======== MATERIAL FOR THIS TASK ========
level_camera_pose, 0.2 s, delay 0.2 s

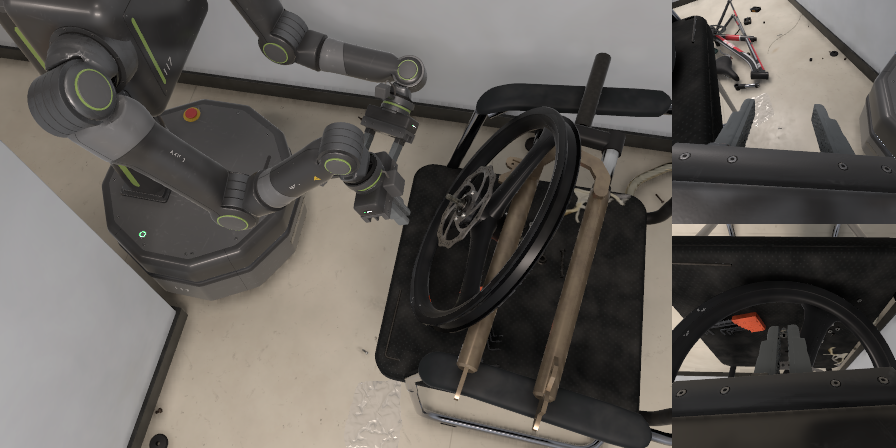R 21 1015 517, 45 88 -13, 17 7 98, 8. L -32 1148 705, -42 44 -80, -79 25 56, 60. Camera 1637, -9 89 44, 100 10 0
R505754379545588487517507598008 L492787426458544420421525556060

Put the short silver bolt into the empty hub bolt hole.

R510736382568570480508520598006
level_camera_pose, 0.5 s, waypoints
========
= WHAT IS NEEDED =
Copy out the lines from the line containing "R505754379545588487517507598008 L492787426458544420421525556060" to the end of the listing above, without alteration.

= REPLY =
R505754379545588487517507598008 L492787426458544420421525556060

Put the short silver bolt into the empty hub bolt hole.

R510736382568570480508520598006
level_camera_pose, 0.5 s, waypoints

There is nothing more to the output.